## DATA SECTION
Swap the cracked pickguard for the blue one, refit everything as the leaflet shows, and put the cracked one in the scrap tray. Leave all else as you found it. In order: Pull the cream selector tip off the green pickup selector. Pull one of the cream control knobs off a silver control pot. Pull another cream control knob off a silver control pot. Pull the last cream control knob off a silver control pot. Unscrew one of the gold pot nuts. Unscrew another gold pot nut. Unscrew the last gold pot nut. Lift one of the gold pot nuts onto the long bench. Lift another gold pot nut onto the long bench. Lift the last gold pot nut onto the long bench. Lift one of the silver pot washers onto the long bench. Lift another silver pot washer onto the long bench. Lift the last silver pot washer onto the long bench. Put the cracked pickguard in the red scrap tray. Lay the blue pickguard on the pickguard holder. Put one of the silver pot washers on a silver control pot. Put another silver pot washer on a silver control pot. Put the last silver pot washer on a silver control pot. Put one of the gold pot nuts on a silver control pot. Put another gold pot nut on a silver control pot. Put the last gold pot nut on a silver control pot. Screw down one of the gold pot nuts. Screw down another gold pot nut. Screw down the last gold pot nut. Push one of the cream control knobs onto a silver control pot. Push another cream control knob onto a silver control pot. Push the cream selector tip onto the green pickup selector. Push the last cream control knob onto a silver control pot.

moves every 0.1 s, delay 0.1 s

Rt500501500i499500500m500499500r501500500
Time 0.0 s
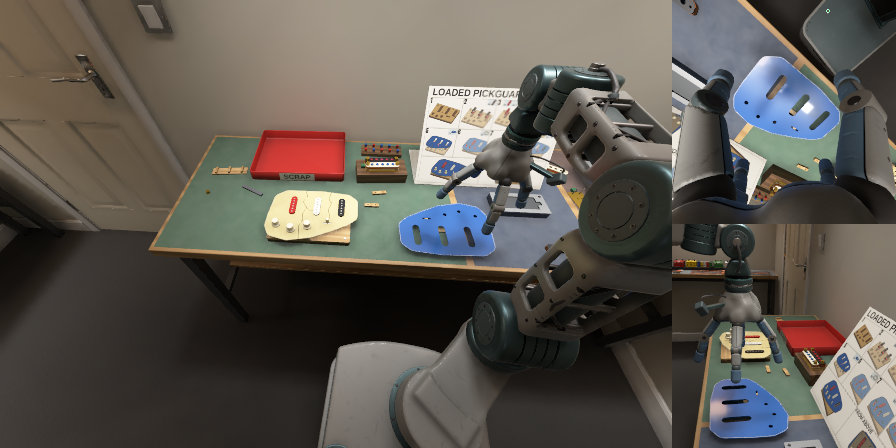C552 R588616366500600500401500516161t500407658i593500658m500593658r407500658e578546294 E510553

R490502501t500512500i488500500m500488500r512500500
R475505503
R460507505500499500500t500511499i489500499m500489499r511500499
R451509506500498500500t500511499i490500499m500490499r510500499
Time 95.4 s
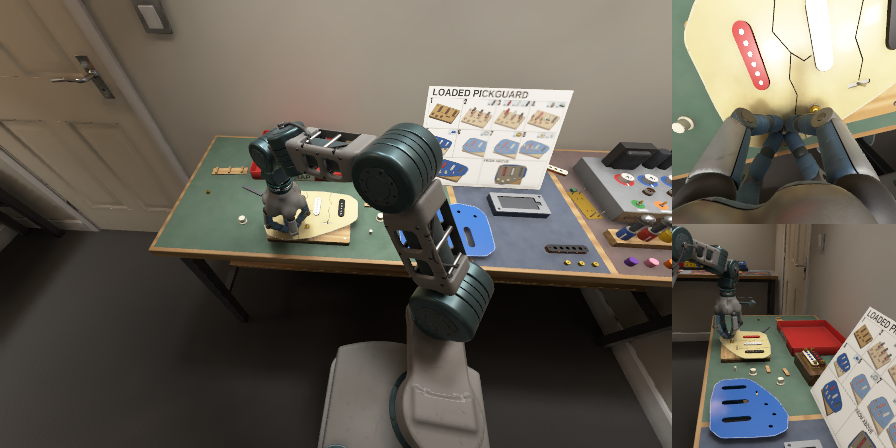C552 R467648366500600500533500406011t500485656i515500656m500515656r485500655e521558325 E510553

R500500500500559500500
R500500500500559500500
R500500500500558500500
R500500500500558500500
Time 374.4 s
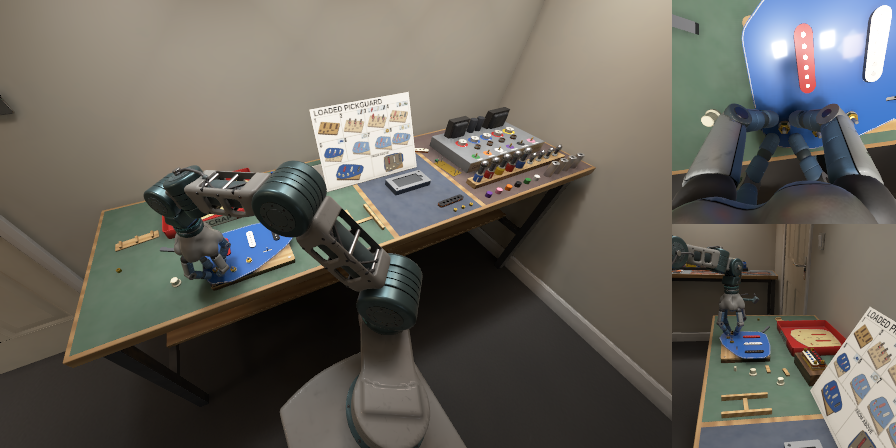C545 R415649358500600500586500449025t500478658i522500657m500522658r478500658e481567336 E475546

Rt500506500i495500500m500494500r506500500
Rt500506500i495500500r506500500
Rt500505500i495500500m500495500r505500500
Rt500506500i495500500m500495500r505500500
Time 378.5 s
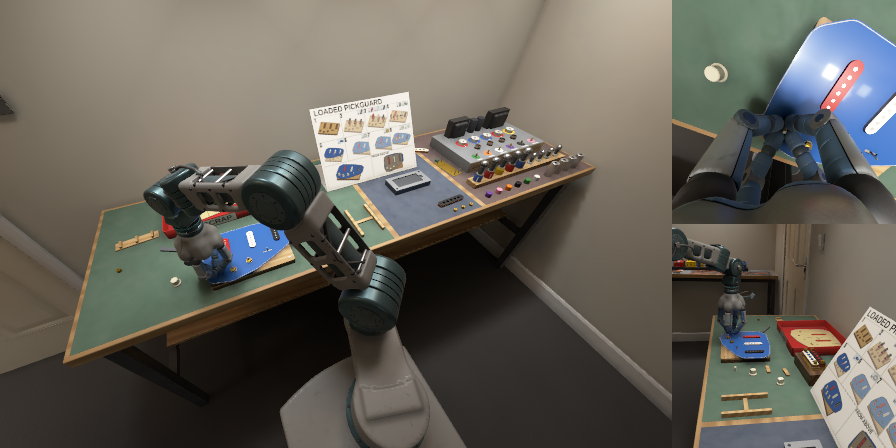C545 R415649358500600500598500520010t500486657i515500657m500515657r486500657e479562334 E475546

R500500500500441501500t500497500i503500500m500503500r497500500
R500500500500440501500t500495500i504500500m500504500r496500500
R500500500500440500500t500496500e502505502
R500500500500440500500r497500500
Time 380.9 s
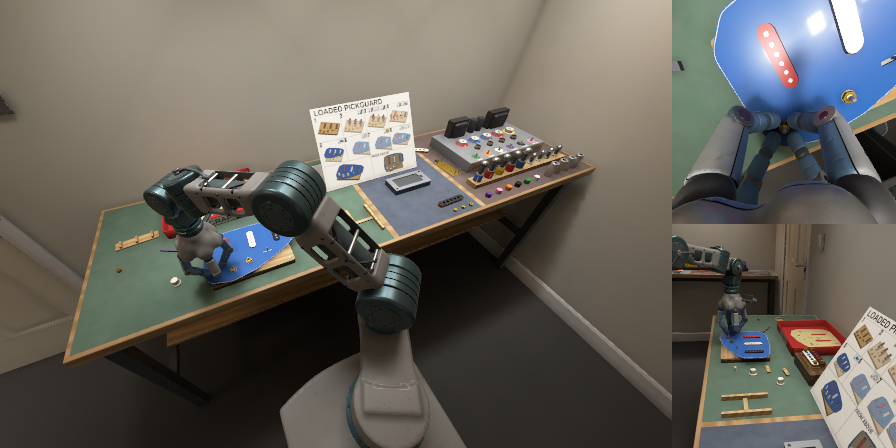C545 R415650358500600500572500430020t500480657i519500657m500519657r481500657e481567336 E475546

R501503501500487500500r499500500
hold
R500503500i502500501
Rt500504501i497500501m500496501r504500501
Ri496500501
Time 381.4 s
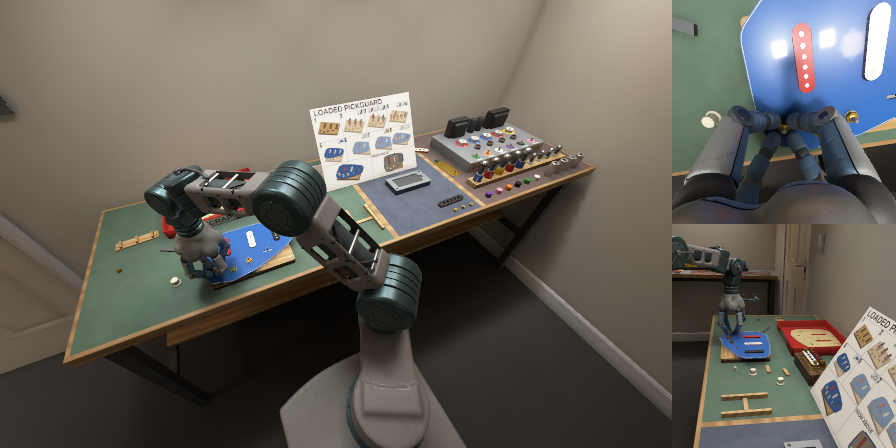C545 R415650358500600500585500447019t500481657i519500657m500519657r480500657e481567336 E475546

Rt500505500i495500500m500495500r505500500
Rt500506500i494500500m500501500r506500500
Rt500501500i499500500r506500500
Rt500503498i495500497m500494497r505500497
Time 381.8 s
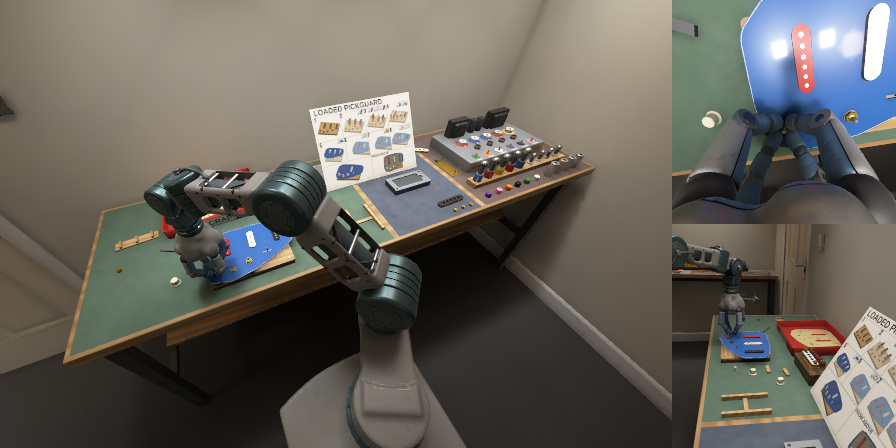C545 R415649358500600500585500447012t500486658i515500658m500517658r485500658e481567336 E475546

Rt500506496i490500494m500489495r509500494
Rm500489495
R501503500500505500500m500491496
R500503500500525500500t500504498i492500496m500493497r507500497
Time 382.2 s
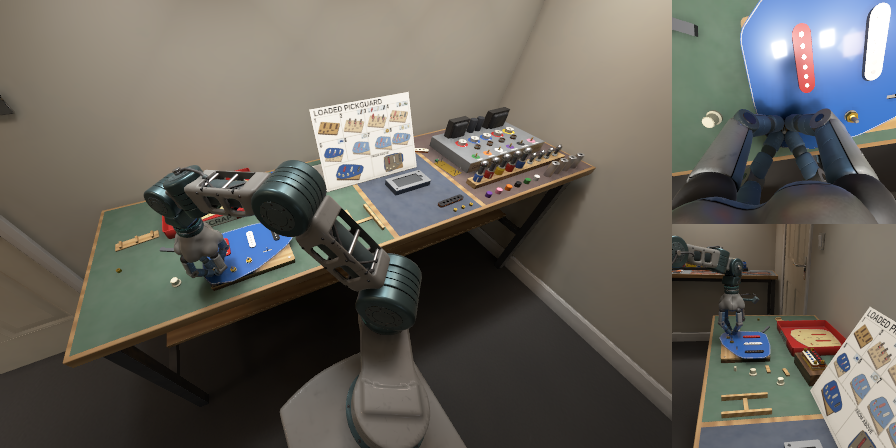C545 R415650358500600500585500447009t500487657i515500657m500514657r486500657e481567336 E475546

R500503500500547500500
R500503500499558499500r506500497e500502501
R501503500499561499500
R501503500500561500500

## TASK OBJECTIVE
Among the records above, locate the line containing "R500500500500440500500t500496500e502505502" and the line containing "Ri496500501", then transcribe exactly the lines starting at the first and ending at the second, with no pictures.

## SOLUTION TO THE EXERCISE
R500500500500440500500t500496500e502505502
R500500500500440500500r497500500
Time 380.9 s
C545 R415650358500600500572500430020t500480657i519500657m500519657r481500657e481567336 E475546

R501503501500487500500r499500500
hold
R500503500i502500501
Rt500504501i497500501m500496501r504500501
Ri496500501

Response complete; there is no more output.